La brutalité frontale de la guerre actuelle renvoie les deux peuples à un conflit ancestral, avec plus d’un siècle de revendications nationales opposées, où l’histoire, bien qu’elle ait été écrite en miroir et interprétée différemment, a nourri les identités collectives des deux peuples. Pour les Israéliens, les massacres du 7 octobre ont réveillé le souvenir et les traumatismes des pires moments de l’histoire juive ; pour les Palestiniens, les destructions de leurs habitations à Gaza et les déplacements qu’elles provoquent ravivent le souvenir des expulsions de 1948. Dans ce contexte où chacun revit des pages douloureuses de son histoire, il semble nécessaire de montrer, à travers ce livre, que de chaque côté, des gens de bonne volonté ont imaginé une manière d’enseigner l’histoire qui tient compte de l’Autre, sans pour autant endosser son récit, mais dans l’espoir d’envisager un avenir de coexistence pacifique.

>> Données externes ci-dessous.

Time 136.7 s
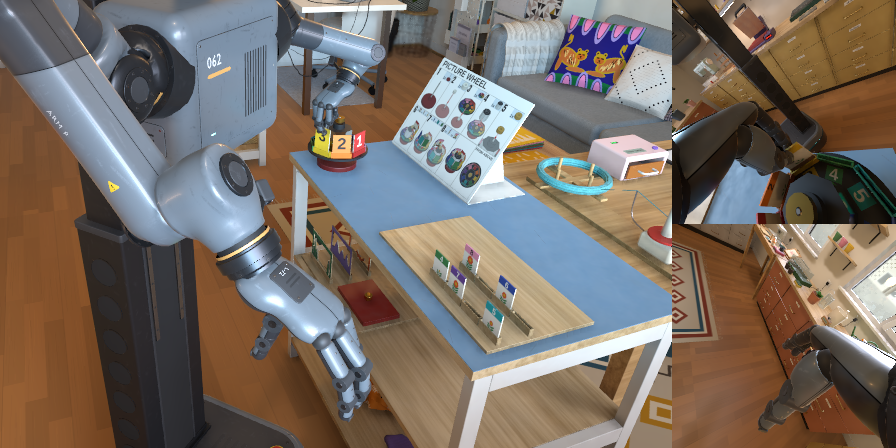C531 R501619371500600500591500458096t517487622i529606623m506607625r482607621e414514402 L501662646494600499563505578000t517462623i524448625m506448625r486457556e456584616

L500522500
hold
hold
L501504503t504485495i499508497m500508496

Pour ce faire, il faut au moins commencer par entendre le récit de l’Autre.

Même s’il ne présente pas comme la panacée, Histoire de l’Autre est en soi un message important qui mérite d’être transmis aujourd’hui : ce n’est pas parce qu’il n’y a plus de perspective de paix qu’il faut assister les bras croisés à la dégradation de la situation sans rien faire. Et comme nous avons malheureusement du recul sur ce conflit, nous savons que les périodes les plus violentes sont suivies de périodes durant lesquelles le dialogue reprend.

Par ailleurs, il n’y a pas d’alternative au dialogue pour aboutir à un règlement définitif. Ni les Israéliens ni les Palestiniens ne se réveilleront un beau matin en constatant que l’Autre a disparu comme par enchantement. Les deux peuples seront toujours présents, avec leurs
revendications respectives. Il faudra donc trouver un compromis entre des forces politiques prêtes à faire les choix nécessaires pour garantir la coexistence pacifique des deux nations. C’est la raison pour laquelle les Israéliens et les Palestiniens ont besoin d’outils pour permettre aux générations futures de suivre le chemin tracé par leurs aînés et le poursuivre à leur tour.